Peter Booton learns how this superb house was passed on and restored, becoming home to another generation.

As a young girl, a career in agriculture was the last thing on Sarah Worrall's mind. In fact, she couldn't wait to move away from the farmhouse in which she'd been born at Tarrant Launceston in North Dorset. Sarah's parents had begun renting Launceston Farm in the late 1920s and later became its owners.

After pursuing a career in catering as a trained cordon bleu chef, Sarah returned to Tarrant Launceston shortly before her mother's death 18 years ago and moved into a cottage alongside the farm with her son, Jimi, and daughter, Eve. When Sarah's father died in 2005 she took over the running of the 800-acre arable and beef farm with the able assistance of Phil Carden and Mervyn Wills. However, she had to remain in her cottage as the old Georgian farmhouse, a Grade II Listed building, was in serious need of total renovation.

As well as a new roof, it required rewiring, replumbing and a host of other essential repairs. Sarah faced a stark choice: sell the farmhouse and leave its restoration to someone else, or finance the costly work involved herself. She had willingly accepted that Launceston Farm was now her life and to lose what had been her family's home for nearly 80 years seemed unthinkable.

The farmhouse had to be restored but in order to pay its way it would have to be run as a business while also being Sarah's new home. For many years she had provided B&B facilities in her cottage and to do the same in the farmhouse would be relatively straightforward because it could be fitted in with work on the farm. Furthermore, adjoining the farmhouse was the old cart shed, a spacious single-storey area which, when totally renovated, would make an ideal venue for small private parties and wedding receptions, as well as a convenient meeting place for the local business community. Also, with her culinary expertise, she could offer a varied and interesting menu using locally sourced produce, including the farm's organic beef!

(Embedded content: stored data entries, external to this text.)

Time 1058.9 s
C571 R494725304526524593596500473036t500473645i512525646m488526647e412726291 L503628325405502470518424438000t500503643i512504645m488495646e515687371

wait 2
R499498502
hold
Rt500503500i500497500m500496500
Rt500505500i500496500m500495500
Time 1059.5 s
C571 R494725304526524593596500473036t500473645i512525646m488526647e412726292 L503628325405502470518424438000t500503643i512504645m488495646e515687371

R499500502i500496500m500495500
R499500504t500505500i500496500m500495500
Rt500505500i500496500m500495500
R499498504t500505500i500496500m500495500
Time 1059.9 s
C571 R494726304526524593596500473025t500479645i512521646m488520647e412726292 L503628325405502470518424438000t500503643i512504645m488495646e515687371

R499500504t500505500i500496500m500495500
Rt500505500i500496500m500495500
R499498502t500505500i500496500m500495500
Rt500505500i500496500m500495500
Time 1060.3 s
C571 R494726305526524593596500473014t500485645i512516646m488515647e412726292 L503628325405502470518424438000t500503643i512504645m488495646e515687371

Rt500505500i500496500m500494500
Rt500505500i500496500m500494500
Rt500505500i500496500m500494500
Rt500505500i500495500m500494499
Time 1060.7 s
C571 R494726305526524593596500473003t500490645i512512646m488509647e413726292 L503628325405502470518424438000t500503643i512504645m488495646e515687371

While the necessary permissions were being obtained, the farmhouse stood empty for two years before building work could begin. This gave Sarah time to plan its interior, which she decided would be elegantly furnished in the style of a country house retreat and with a decor sympathetic to its Georgian character. She says: "I have no experience of interior design but one of my friends, Nicola Fish, has a real flair for it and helped me enormously.

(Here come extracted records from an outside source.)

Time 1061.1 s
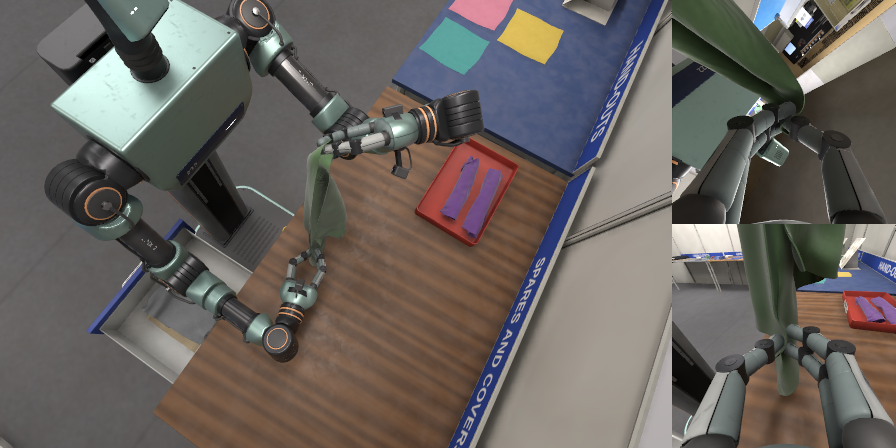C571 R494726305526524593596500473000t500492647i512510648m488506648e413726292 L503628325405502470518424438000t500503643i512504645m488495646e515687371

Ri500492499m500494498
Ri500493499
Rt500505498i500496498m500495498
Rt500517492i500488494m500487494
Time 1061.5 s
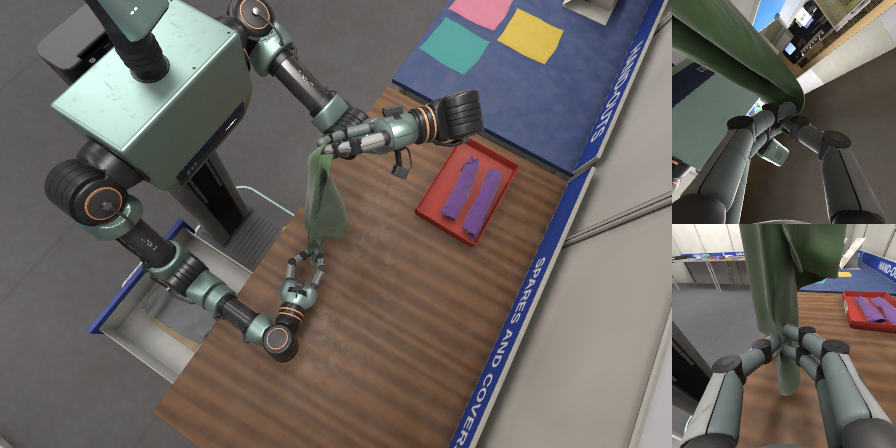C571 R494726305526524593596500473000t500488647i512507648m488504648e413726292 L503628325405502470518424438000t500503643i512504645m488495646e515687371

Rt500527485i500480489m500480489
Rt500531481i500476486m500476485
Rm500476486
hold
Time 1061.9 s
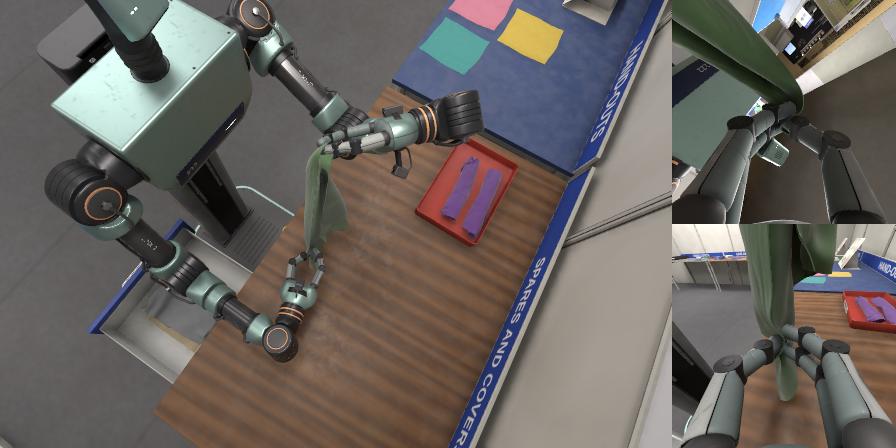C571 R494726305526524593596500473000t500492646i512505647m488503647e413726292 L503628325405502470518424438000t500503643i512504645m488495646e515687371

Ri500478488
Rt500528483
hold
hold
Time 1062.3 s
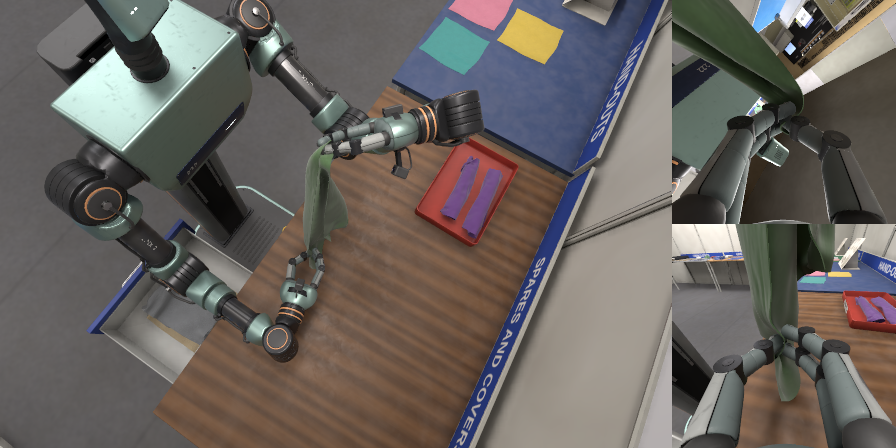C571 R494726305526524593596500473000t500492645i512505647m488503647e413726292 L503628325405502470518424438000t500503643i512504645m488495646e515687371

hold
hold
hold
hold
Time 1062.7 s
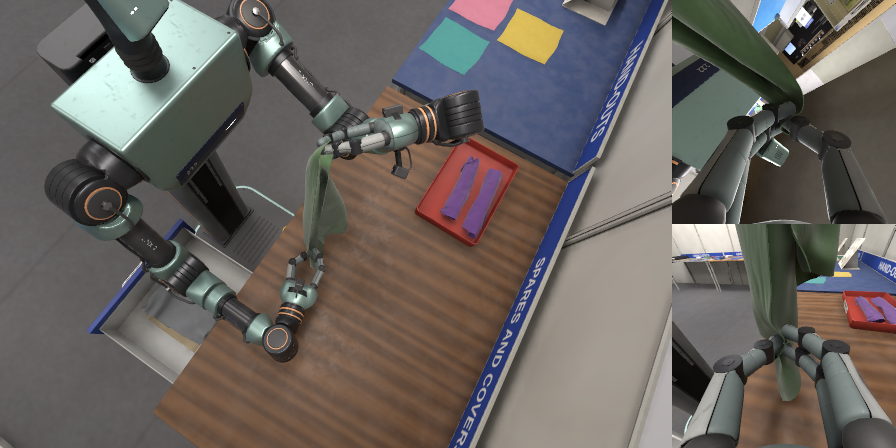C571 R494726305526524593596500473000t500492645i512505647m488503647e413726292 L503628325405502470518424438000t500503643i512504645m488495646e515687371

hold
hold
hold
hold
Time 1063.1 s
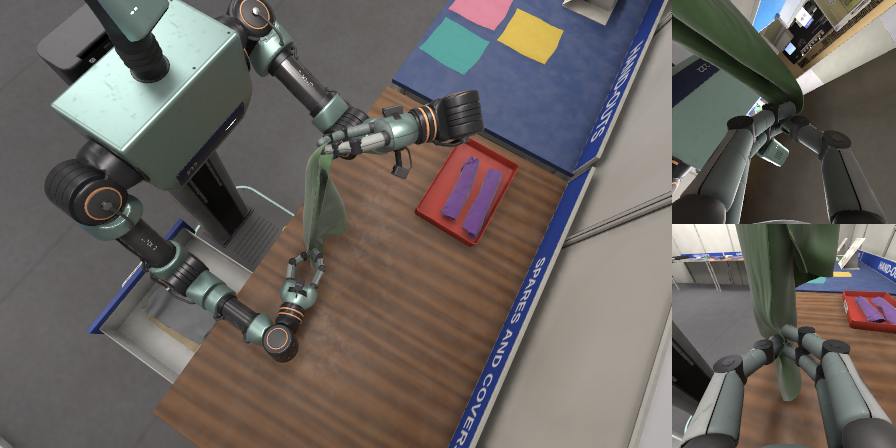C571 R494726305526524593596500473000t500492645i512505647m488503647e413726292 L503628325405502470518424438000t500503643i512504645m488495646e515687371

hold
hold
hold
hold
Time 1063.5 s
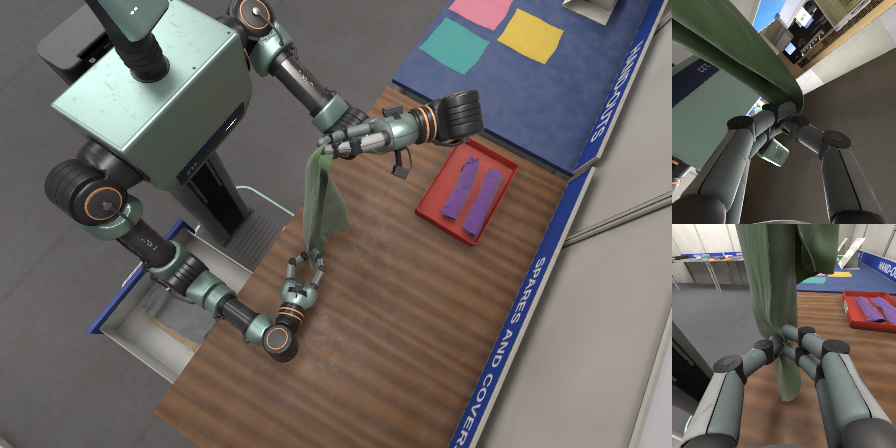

"Nicola and I spent a long time looking around for fabrics and sourced just about everything locally," Sarah continues. "Some are expensive, and some not at all. It would be hard to tell the difference. Then we visited Eve Wilkinson at Carrieres Courtenay in Blandford. She has great ideas on fabrics, knows how to deal with tricky windows and how to make a curtain look expensive without it costing a lot. Eve did all the making up and fitting. Every room in the house is different. Sometimes the room determined the theme, and sometimes the fabrics came first."

Sarah had no fixed ideas regarding furniture, preferring to buy interesting items when she saw them. "I spent about 18 months going to auctions and became quite addicted to them. I'd often buy stuff that nobody else wanted, perhaps only because it wanted a bit of mending. Then I'd think where to put it," she admits. "Luckily, the rooms in the farmhouse are quite big so I was able to buy large pieces of 'brown' furniture which aren't that popular. Everything was stored in the stables for about a year. There was only one item I had trouble finding a home for later!"

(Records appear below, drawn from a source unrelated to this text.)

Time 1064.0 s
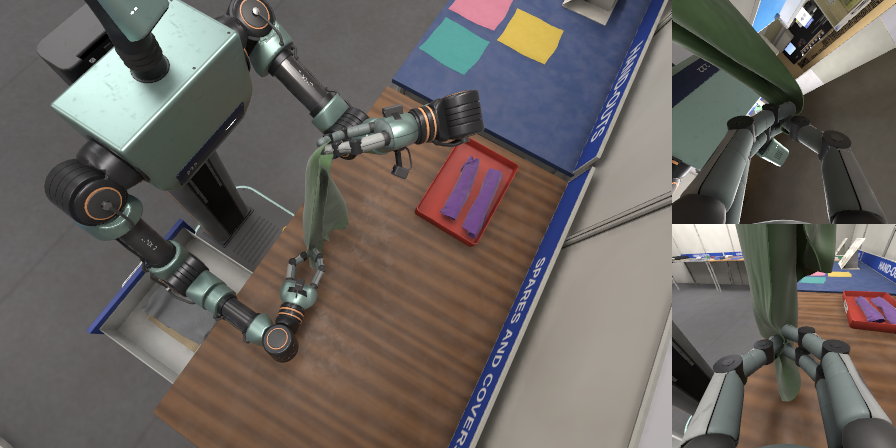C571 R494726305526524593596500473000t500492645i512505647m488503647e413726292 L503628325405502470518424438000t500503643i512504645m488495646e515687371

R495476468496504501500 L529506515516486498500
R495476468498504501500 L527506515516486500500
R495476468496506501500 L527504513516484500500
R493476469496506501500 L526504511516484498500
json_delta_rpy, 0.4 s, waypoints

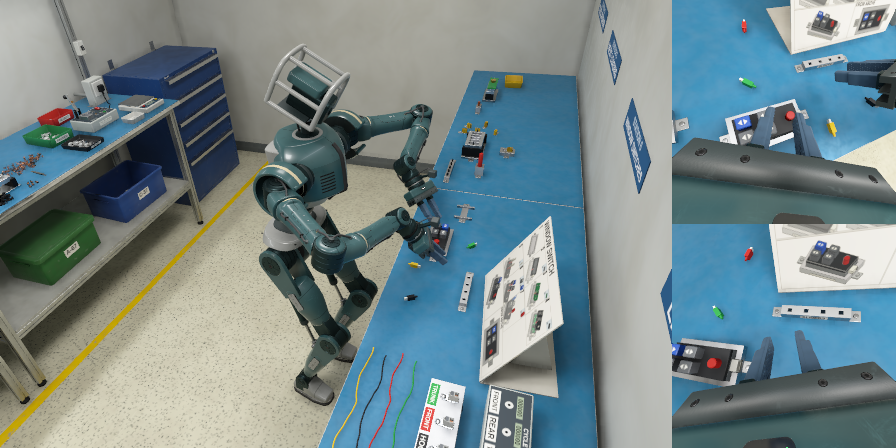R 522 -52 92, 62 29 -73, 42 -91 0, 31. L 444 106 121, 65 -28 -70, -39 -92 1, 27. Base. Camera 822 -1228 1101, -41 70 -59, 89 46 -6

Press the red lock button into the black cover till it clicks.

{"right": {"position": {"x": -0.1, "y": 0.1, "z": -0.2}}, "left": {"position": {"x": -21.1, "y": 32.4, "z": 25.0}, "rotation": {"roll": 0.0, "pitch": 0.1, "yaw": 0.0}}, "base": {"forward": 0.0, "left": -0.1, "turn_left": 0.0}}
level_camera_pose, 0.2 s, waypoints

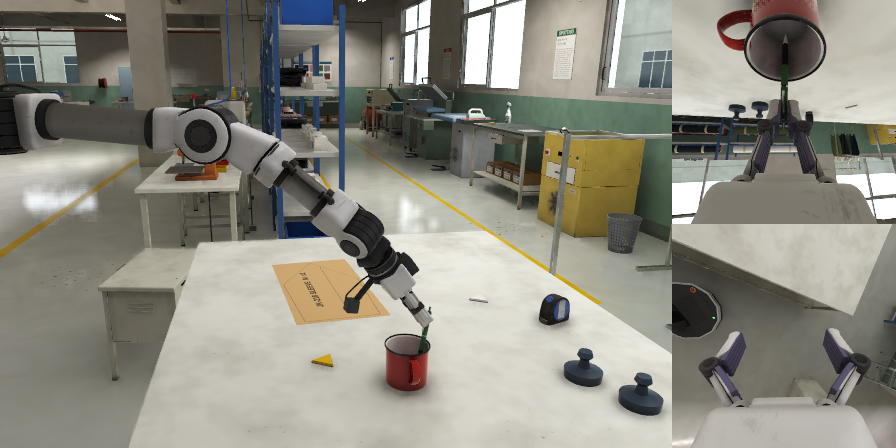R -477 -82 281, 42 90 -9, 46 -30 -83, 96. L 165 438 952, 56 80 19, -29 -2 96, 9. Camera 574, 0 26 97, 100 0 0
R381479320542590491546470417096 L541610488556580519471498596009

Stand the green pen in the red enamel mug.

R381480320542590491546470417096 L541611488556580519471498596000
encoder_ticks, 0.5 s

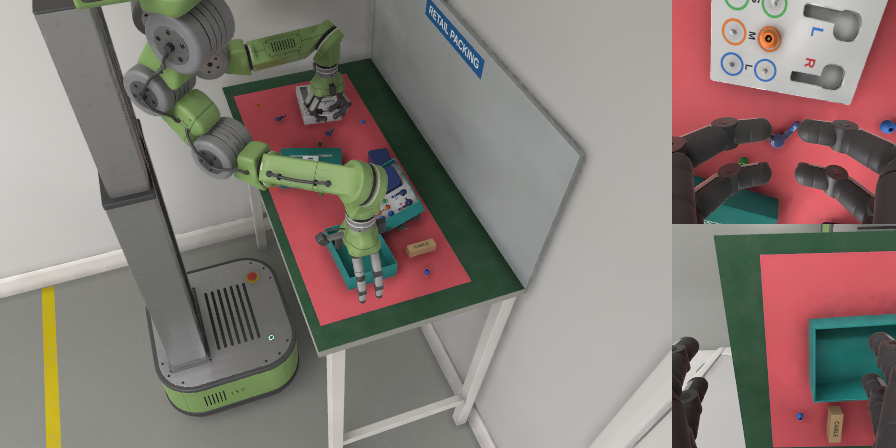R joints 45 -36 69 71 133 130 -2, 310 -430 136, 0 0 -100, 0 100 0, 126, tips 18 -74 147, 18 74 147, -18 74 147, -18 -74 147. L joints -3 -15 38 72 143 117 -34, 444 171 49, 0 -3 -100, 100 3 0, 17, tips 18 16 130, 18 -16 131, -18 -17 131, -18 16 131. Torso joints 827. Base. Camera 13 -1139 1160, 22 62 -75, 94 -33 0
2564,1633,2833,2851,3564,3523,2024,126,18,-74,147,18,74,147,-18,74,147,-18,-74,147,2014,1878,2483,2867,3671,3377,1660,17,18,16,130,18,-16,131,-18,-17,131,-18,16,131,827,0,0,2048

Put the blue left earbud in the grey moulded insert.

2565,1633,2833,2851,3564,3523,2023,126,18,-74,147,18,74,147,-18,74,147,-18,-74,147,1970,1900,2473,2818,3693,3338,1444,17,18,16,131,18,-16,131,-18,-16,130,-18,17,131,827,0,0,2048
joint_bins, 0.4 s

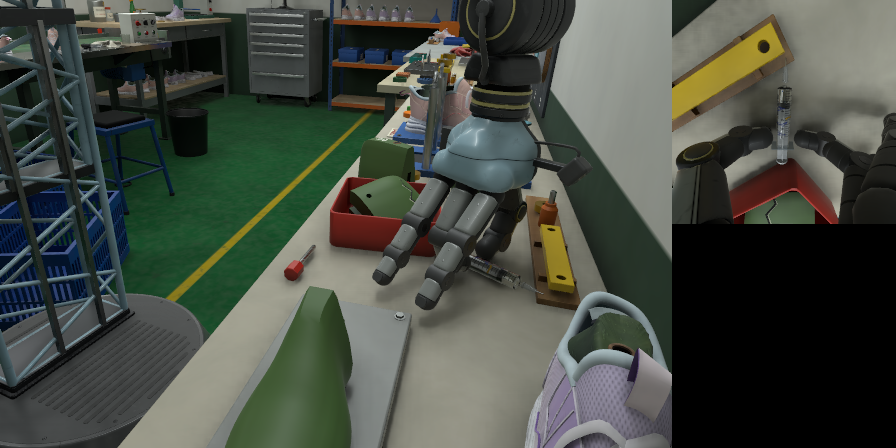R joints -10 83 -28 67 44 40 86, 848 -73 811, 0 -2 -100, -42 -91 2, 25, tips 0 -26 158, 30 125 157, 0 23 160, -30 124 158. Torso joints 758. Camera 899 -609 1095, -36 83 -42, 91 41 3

After 12 months of building work the farmhouse was finished and, in October 2008, Sarah moved into her superb new home. Jimi, who had studied agricultural banking, returned to Launceston Farm in May of the same year to work there full-time. Eve, Sarah's daughter, had recently completed a horticultural course at Kingston Maurward and before taking up an RHS placement in Falmouth, designed the formal beds and flower borders in the newly landscaped farmhouse garden. Previously, the ground had gradually sloped down from the house to the meadow beyond and so this had been made level by the creation of a semicircular, low stone-walled 'ha ha' at the lower end and the whole area sown with grass.

A stone-columned porch designed by Sarah's architect, Richard Disbrow, is a newly added feature on the brick and flint-banded frontage of the farmhouse. It makes a suitably grand entrance for the hall, or lobby, at the far end of which is an iron spiral staircase believed to be about 100 years old, or more, as it already existed when Sarah's parents moved into the farmhouse. On either side of the staircase are hallways leading to the main ground-floor rooms; the dining room, drawing room, kitchen and former family sitting room. Sarah remembers this being used most of the time by her parents because the present drawing room was their 'front room', only used on special occasions such as Christmas. Also on the ground floor, and adjoining the oldest part of the house, is the completely restored Old Cart Shed. It now boasts a new stone-tiled floor, exposed beams and underfloor heating as well as large, glazed double doors which provide access to a stone-flagged terrace bounded by staddle stones and inset with gravelled feature beds planted with box - the design courtesy of Sarah's daughter, Eve.

The farmhouse's original wooden staircase offers a more direct route to the first floor than its circular counterpart. Sarah has cleverly given each of the six sizeable bedrooms a field name from the farm. "Scraggs," she explains, "is an old word meaning stumps of wood, Hungry Hill is a field without much depth to it, Penfolds relates to sheep, Parsonage may once have belonged to the local church, while Meadow and Orchard speak for themselves." Sarah was born in the Orchard room, which now benefits from a large and luxuriously appointed en-suite bathroom complete with freestanding roll-top bath and double washbasin stand that was made from part of an old table!

I asked Sarah how it felt to be living back in the home she grew up in. "Well, it's amazing really because I have so many great memories of my childhood in this house, particularly the really big parties mum and dad used to hold here. There might be as many as 100 guests of all ages, with lots of music and dancing. And now we're welcoming guests to the house again. I'm sure mum and dad would be thrilled!"